Evaluasi dilakukan guna melihat efektifitas program intervensi. Penyusunan evaluasi


dilakukan untuk melihat sejauhmana efektifitas rancangan knowledge management yang
telah disusun sudah sesuai dengan kondisi yang dibutuhkan di dalam organisasi (Kirkpatric
& Kickpatric, 2007). Pengukuran performansi knowledge management menggunakan
adaptasi dari Proposed Categorization Matrix of Performance Indicators yang berfokus pada
3 komponen knowledge management yaitu people, process dan technology (Shannak, 2009).

1. People
Pengukuran ini dilakukan dengan menggunakan metode survey melihat sejauhmana
keterlibatan pegawai dalam implementasi knowledge management yang meliputi perilaku
dan aktivitas knowledge sharing, kesadaran pegawai untuk melakukan knowledge sharing,
serta partisipasi pegawai dalam aktivitas knowledge sharing.
2. Process
Evaluasi ini berkaitan dengan kualitas pengetahuan yang dikelola. Sejauh mana integrasi
proses knowledge management ke dalam proses bisnis dapat mendorong semakin
optimalnya knowledge management. Aspek yang dievaluasi meliputi kualitas
pengetahuan, efisiensi akibat proses baru, insentif dan knowledge contributor. Evaluasi ini
dilakukan dengan metode survey, log in database dan manager.
3. Technology
Aspek ini memiliki peranan yang penting untuk mendorong implementasi knowledge
management yang efektif dan efisien. Evaluasi ini berfokus pada keterlibatan aktif,
knowledge structure, dan keahlian pegawai dalam menggunakan media knowledge
sharing. Metode evaluasinya melalui survey dan log in database.
DAFTAR PUSTAKA

Abdullah & Date, H. (2009). Public sector knowledge management: a generic framework. Public
Sector ICT Management Review, 3(1), 1-14.

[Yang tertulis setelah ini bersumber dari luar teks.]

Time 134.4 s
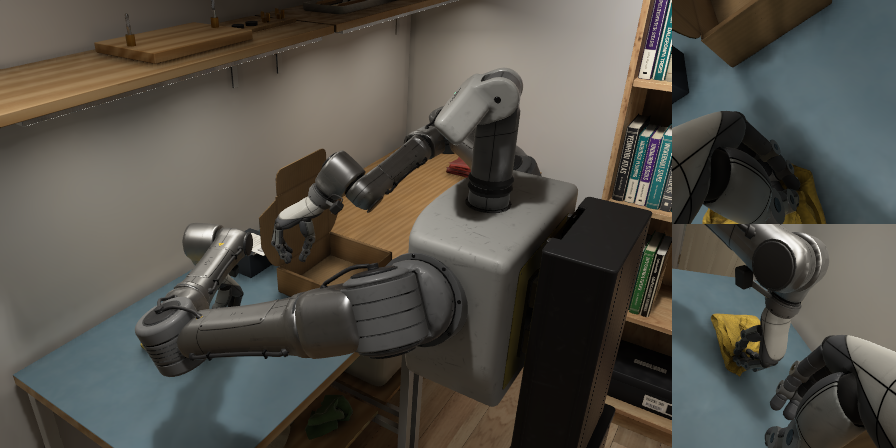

Anand, A., & Singh, M. D. (2011). Understanding knowledge management. International Journal
of Engineering Science and Technology, 3(2), 926-939.

Daft, R.L. (2010). Organization Theory and Design: Tenth Edition. South-Western: Cengage
Learning.

Kirkpatrick, D. L., & Kirkpatrick, J. D. (2007). Implementing the Four Level. San Francisco
California: Berrett-Koehler Publisher

Massaro, M., Dumay, J., & Garlatti, A. (2015). Public sector knowledge management: a
structured literature review. Journal of Knowledge Management, 19(3), 530-558.

Weisbord. M. R. (1976). Organizational Diagnosis: Six Places to Look for Trouble with or
without a Theory. Group & Organization Studies, 1(4) 430-447.